Gamleborg, also known as Gamleborg Viking Fortress, was the first fortification on the Danish island of Bornholm. Built around 750 AD, it was the seat of the kings of Bornholm during the Viking age (750–1050) and early Middle Ages (1050–1150). The massive fortress is 264 m long from north to south and 110 m wide from east to west, with gates to the north and southwest. Around 1100, significant alterations were made and it was reinforced, but it was abandoned soon afterwards in favour of the fortification of Lilleborg, roughly 700 m to the northeast.

==History==
The fortress is Bornholm's oldest defence works. Its builder is unknown, but an account of the Baltic Sea travels of Wulfstan of Hedeby in 890 tells us that Bornholm already had its own king at the time. There is, however, firm evidence that the fortress was in use during the reigns of Harald Bluetooth (940–986) and Canute IV (1080–1086). Gamleborg was used as refuge during the tenth century against Viking raids. Gamleborg was abandoned in 1150, the occupants moving to Lilleborg, only 700 m to the northwest. It is not known why the move was made but it does not appear to have been the result of hostilities. Excavations in the 1950s showed the fortifications originated in the Viking period although there is evidence the site was used as a hideout in the Iron Age. The ruins that can be seen today are mainly the result of reconstruction work completed in about 1100.

==Architecture==
The fortress is 27000 m2 in size. Part of the wall, built of rocks and boulders set in clay, is still in good condition, and the outline of the fort is still remarkably clear given its age. The fortress at one time had a moat and outer wall, and the walls on the north and south side were higher, around 6 m in height.

==Grounds==
The fort is located on a hill almost in the centre of the island, part of the Almindingen forest. It is several hundred yards off the main road from Rønne to Svaneke. The site is naturally protected by cliffs, especially on the south side, which are up to 20 m in height. A water pool, located on the northwestern side was the main water supply to the fortress. The ruins are situated in mounds.

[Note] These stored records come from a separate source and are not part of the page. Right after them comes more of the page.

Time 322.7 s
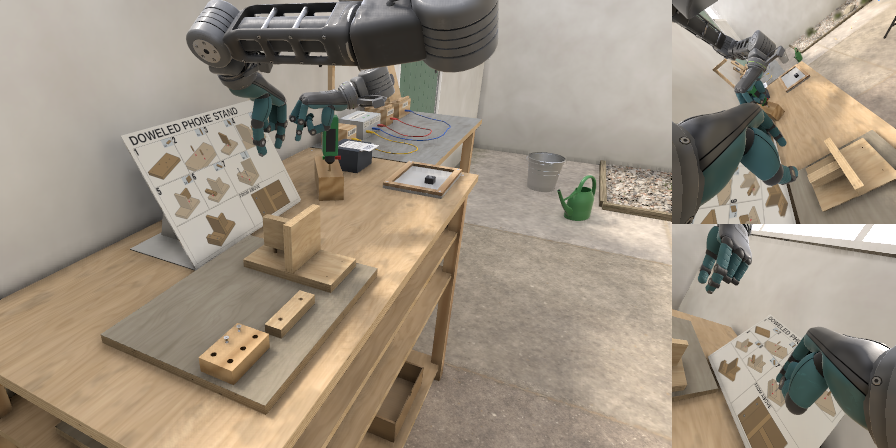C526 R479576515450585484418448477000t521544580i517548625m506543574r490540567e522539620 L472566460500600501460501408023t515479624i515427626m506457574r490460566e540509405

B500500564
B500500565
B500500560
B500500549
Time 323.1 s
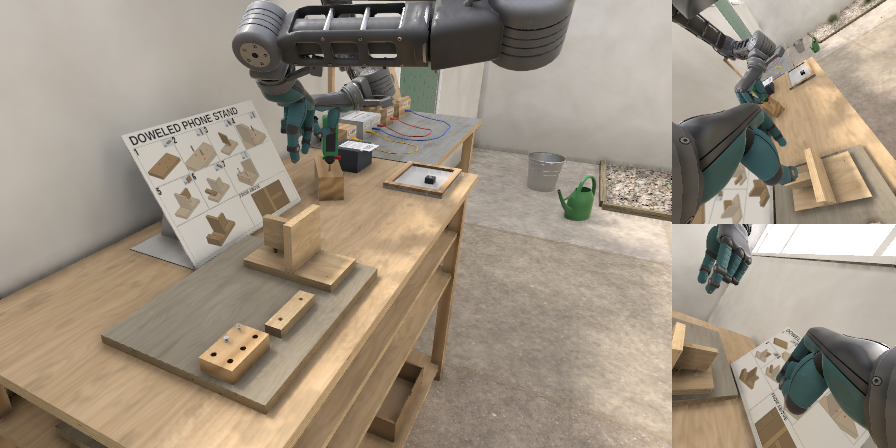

The defences first consisted of huge ramparts built of large boulders, consolidated with earth and clay. There were initially gates to the north and south with additional protection from moats and outer ramparts. There were several buildings for the occupants and their stores. Two stone lined embankments can still be seen aside the west entrance. Outside the old western rampart, the site was fortified with a solid stone wall, 275 m long, 2 m wide and up to 6 m high. The north gate was significantly widened and there was probably a watchtower on the northwest corner of the rampart. The old south gate was walled up and replaced by a larger entrance on the southwest corner.